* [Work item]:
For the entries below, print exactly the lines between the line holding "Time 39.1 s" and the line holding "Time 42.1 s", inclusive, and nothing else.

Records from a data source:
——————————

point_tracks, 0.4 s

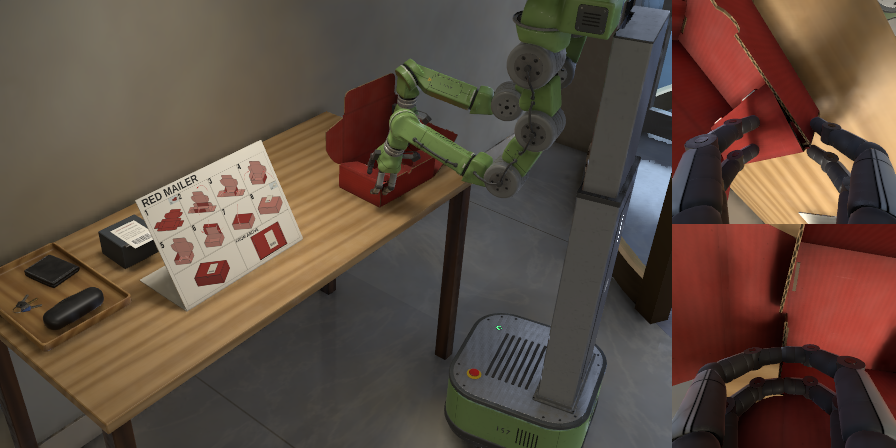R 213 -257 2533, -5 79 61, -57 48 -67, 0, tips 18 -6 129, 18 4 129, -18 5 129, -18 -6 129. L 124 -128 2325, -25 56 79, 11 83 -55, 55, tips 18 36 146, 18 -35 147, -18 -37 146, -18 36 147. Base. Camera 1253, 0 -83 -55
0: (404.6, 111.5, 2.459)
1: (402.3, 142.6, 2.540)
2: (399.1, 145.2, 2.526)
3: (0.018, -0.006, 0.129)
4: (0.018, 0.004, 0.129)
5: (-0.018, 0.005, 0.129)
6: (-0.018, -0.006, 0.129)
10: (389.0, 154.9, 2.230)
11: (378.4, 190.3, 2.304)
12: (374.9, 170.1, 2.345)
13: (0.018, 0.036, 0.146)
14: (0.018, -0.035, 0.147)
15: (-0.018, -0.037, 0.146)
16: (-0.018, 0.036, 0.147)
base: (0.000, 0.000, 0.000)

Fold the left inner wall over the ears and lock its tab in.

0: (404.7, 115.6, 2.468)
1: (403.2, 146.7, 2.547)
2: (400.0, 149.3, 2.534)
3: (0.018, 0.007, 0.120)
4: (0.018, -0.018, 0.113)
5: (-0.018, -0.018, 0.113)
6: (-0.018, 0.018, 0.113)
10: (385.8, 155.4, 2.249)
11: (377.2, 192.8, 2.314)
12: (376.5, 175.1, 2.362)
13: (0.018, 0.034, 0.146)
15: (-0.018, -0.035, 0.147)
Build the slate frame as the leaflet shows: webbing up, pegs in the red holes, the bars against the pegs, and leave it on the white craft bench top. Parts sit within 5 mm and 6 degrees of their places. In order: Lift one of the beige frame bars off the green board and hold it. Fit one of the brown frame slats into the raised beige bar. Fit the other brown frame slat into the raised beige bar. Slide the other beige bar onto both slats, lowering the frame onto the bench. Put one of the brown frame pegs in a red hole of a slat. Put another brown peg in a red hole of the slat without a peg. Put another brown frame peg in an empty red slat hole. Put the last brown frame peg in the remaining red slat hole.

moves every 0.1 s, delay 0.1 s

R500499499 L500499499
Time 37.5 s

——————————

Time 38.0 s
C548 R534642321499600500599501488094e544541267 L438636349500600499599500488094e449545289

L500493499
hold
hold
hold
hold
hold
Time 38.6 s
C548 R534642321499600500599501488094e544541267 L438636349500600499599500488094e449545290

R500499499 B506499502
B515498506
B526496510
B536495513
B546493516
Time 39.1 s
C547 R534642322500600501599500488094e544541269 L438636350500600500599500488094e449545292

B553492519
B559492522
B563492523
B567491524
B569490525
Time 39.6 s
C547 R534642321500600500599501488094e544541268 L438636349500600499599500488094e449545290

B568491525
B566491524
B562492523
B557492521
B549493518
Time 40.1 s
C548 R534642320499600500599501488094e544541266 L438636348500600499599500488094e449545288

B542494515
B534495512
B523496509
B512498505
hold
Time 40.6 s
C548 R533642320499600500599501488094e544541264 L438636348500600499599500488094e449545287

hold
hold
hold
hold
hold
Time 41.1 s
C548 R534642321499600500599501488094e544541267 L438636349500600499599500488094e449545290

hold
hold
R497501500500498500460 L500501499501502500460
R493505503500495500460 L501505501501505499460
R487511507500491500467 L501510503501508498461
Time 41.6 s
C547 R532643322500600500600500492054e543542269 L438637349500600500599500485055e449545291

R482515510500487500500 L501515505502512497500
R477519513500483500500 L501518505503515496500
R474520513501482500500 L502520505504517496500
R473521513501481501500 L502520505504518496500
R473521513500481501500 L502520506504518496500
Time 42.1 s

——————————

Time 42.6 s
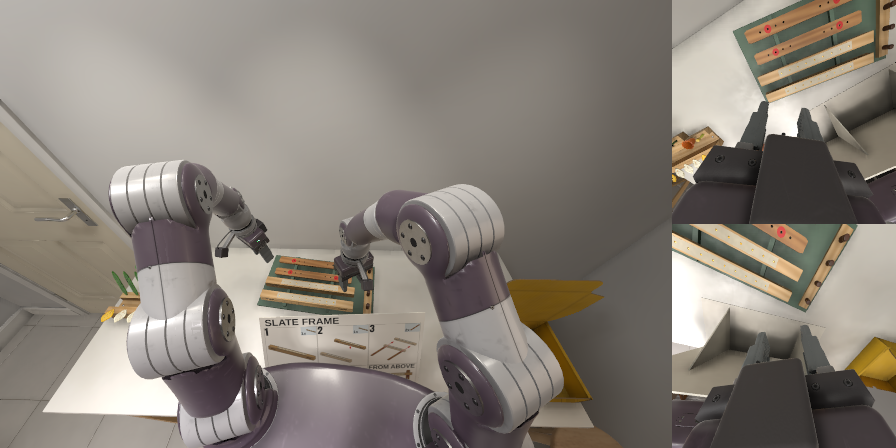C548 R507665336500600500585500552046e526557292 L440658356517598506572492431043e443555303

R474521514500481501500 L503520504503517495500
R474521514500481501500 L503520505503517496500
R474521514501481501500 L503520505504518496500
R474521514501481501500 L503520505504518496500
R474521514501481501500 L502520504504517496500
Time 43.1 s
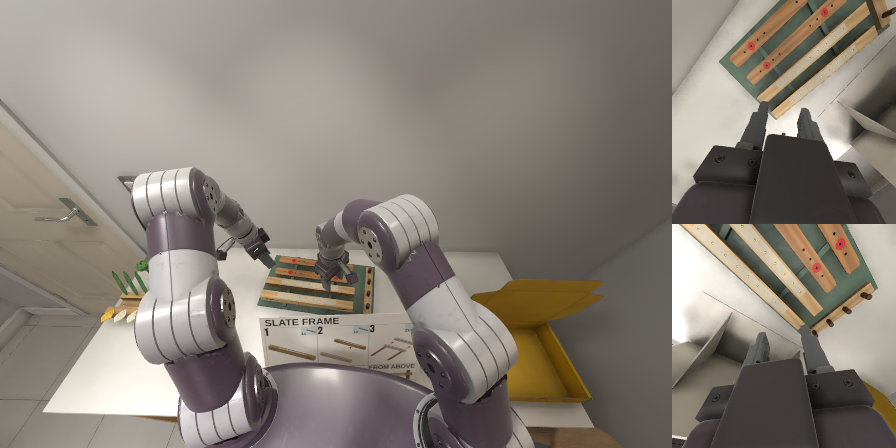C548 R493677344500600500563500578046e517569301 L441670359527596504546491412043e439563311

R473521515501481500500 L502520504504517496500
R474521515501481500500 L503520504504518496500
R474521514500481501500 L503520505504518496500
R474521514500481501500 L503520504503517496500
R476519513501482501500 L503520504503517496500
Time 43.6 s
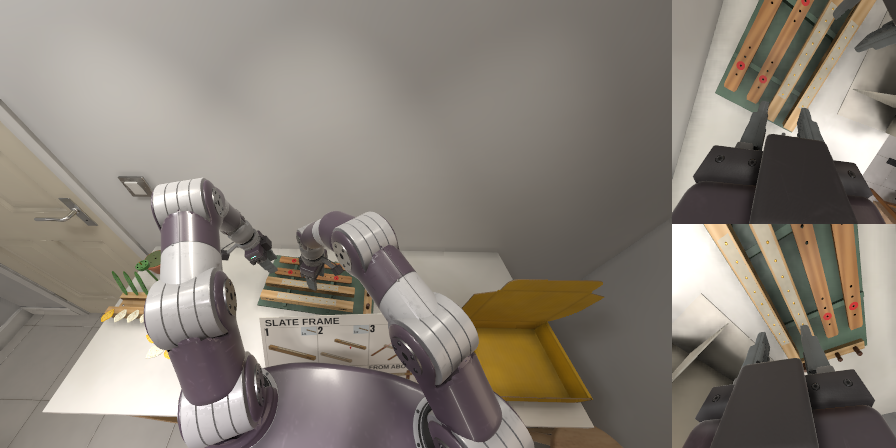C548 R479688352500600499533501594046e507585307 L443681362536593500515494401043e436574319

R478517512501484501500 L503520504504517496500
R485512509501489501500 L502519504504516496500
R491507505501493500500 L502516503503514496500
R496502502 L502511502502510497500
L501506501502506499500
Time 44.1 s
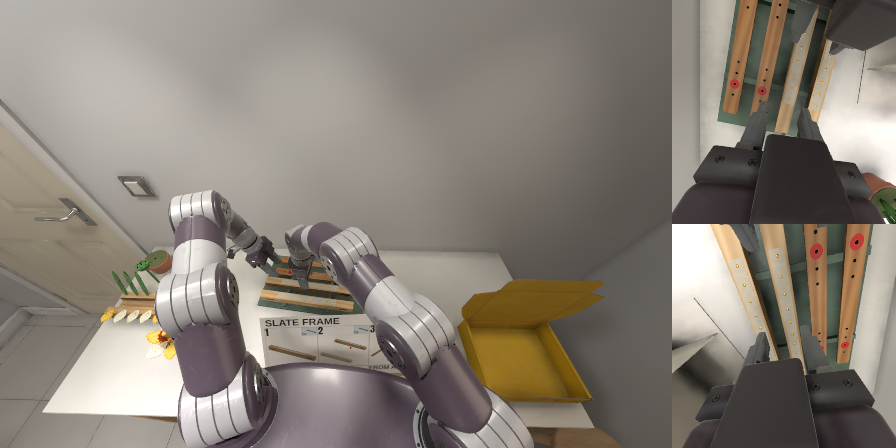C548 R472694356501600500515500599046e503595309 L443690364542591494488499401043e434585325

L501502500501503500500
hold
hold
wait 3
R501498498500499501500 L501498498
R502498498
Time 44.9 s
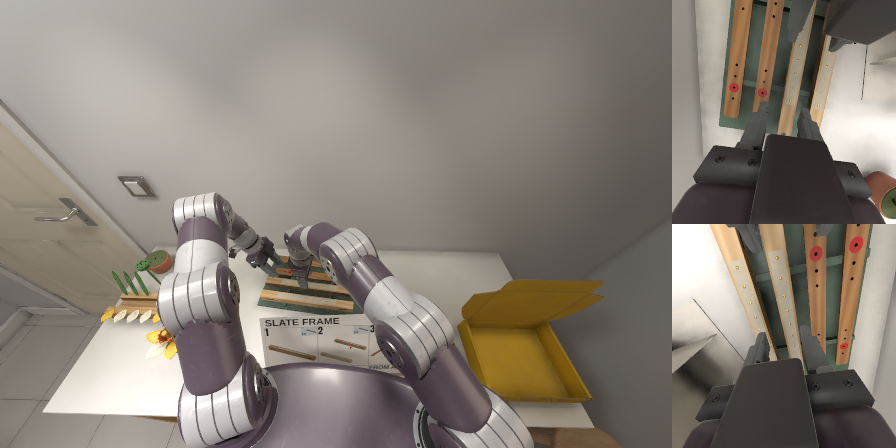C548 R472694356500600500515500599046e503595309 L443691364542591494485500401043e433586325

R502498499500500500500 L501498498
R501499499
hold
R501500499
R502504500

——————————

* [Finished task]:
Time 39.1 s
C547 R534642322500600501599500488094e544541269 L438636350500600500599500488094e449545292

B553492519
B559492522
B563492523
B567491524
B569490525
Time 39.6 s
C547 R534642321500600500599501488094e544541268 L438636349500600499599500488094e449545290

B568491525
B566491524
B562492523
B557492521
B549493518
Time 40.1 s
C548 R534642320499600500599501488094e544541266 L438636348500600499599500488094e449545288

B542494515
B534495512
B523496509
B512498505
hold
Time 40.6 s
C548 R533642320499600500599501488094e544541264 L438636348500600499599500488094e449545287

hold
hold
hold
hold
hold
Time 41.1 s
C548 R534642321499600500599501488094e544541267 L438636349500600499599500488094e449545290

hold
hold
R497501500500498500460 L500501499501502500460
R493505503500495500460 L501505501501505499460
R487511507500491500467 L501510503501508498461
Time 41.6 s
C547 R532643322500600500600500492054e543542269 L438637349500600500599500485055e449545291

R482515510500487500500 L501515505502512497500
R477519513500483500500 L501518505503515496500
R474520513501482500500 L502520505504517496500
R473521513501481501500 L502520505504518496500
R473521513500481501500 L502520506504518496500
Time 42.1 s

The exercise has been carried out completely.